CREATE TABLE user_codes (
    user_id BIGSERIAL PRIMARY KEY,
    country_code CHAR(2),        -- Always exactly 2 characters
    postal_code CHAR(5),         -- US zip codes, always 5 digits
    access_level CHAR(1)         -- 'A', 'B', 'C' only
);

-- What happens under the hood?
INSERT INTO user_codes (country_code, postal_code, access_level) 
VALUES ('US', '90210', 'A');

-- PostgreSQL pads with spaces!
SELECT 
    country_code,
    LENGTH(country_code) as len,
    '|' || country_code || '|' as visual
FROM user_codes;

/*
 country_code | len | visual
--------------+-----+--------
 US           |  2  | |US|
*/

-- But watch this gotcha:
INSERT INTO user_codes (country_code) VALUES ('U');
-- Stored as 'U ' (with trailing space!)

When to use CHAR:

Fixed-length data (country codes, US state abbreviations, gender codes)
Small, known sizes (MD5 hashes are always 32 chars)
Performance-critical lookups where every byte counts

The wardrobe rule: Use drawers only when every item is the exact same size.

VARCHAR(n): The Adjustable Shelf

CREATE TABLE users (
    id BIGSERIAL PRIMARY KEY,
    username VARCHAR(30),        -- Twitter-style limit
    email VARCHAR(254),          -- Max valid email length (RFC 5321)
    display_name VARCHAR(100)
);

-- No padding, only stores actual characters
INSERT INTO users (username, email, display_name)
VALUES ('alice', 'alice@example.com', 'Alice Anderson');

SELECT 
    username,
    LENGTH(username) as len,
    pg_column_size(username) as bytes
FROM users;

/*
 username | len | bytes
----------+-----+-------
 alice    |  5  |  10    (5 chars + 5 bytes overhead)
*/

-- The dangerous assumption:
ALTER TABLE users ALTER COLUMN username TYPE VARCHAR(50);
-- On 10M rows: This can take HOURS and lock your table!

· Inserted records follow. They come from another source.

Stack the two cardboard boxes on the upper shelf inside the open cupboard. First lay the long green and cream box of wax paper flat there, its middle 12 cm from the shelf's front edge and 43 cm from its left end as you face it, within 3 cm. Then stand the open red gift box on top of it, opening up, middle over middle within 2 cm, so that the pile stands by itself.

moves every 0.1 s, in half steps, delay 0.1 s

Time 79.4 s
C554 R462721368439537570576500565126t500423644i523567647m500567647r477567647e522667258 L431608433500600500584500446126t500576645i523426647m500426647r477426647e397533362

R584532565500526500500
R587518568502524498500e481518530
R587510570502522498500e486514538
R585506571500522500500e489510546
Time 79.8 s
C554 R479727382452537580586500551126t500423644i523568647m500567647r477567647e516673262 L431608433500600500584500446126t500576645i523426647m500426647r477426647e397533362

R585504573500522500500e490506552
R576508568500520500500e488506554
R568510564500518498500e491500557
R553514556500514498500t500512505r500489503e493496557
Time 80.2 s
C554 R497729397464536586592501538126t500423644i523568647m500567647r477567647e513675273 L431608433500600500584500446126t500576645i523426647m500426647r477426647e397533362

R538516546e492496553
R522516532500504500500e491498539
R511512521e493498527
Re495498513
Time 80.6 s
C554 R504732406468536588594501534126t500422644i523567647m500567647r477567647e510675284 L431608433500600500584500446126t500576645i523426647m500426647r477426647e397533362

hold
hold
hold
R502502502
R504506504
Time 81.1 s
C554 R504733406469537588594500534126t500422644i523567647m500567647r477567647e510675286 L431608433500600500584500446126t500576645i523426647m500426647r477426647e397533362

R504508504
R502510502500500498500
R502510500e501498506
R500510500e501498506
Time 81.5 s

Here's the plot twist that blew my mind:

-- Test: Does VARCHAR length limit affect performance?
CREATE TABLE test_varchar (
    short_limit VARCHAR(10),
    medium_limit VARCHAR(255),
    long_limit VARCHAR(10000)
);

-- Insert same data into all columns
INSERT INTO test_varchar 
SELECT 'hello', 'hello', 'hello' 
FROM generate_series(1, 1000000);

-- Check storage size
SELECT 
    pg_column_size(short_limit) as short_bytes,
    pg_column_size(medium_limit) as medium_bytes,
    pg_column_size(long_limit) as long_bytes
FROM test_varchar LIMIT 1;

/*
 short_bytes | medium_bytes | long_bytes
-------------+--------------+------------
     10      |      10      |     10
*/

MIND. BLOWN.

VARCHAR(10) and VARCHAR(10000) take the same storage space for the same data. The limit is just a constraint, not a storage directive!

TEXT: The Unlimited Closet Rod

CREATE TABLE posts (
    id BIGSERIAL PRIMARY KEY,
    content TEXT,                    -- No arbitrary limit
    author_bio TEXT,
    comments TEXT[]                  -- Array of text (PostgreSQL magic!)
);

-- TEXT and VARCHAR (no limit) are identical in PostgreSQL
-- Seriously. Check the source code. Same type internally.

-- This is valid:
INSERT INTO posts (content) 
VALUES (repeat('a', 1000000));  -- 1 million characters!

-- Storage is the same as VARCHAR
SELECT pg_column_size(content) FROM posts;

The shocking truth: In PostgreSQL, TEXT and VARCHAR (without length) are literally the same type. The only difference is that VARCHAR lets you add a length constraint.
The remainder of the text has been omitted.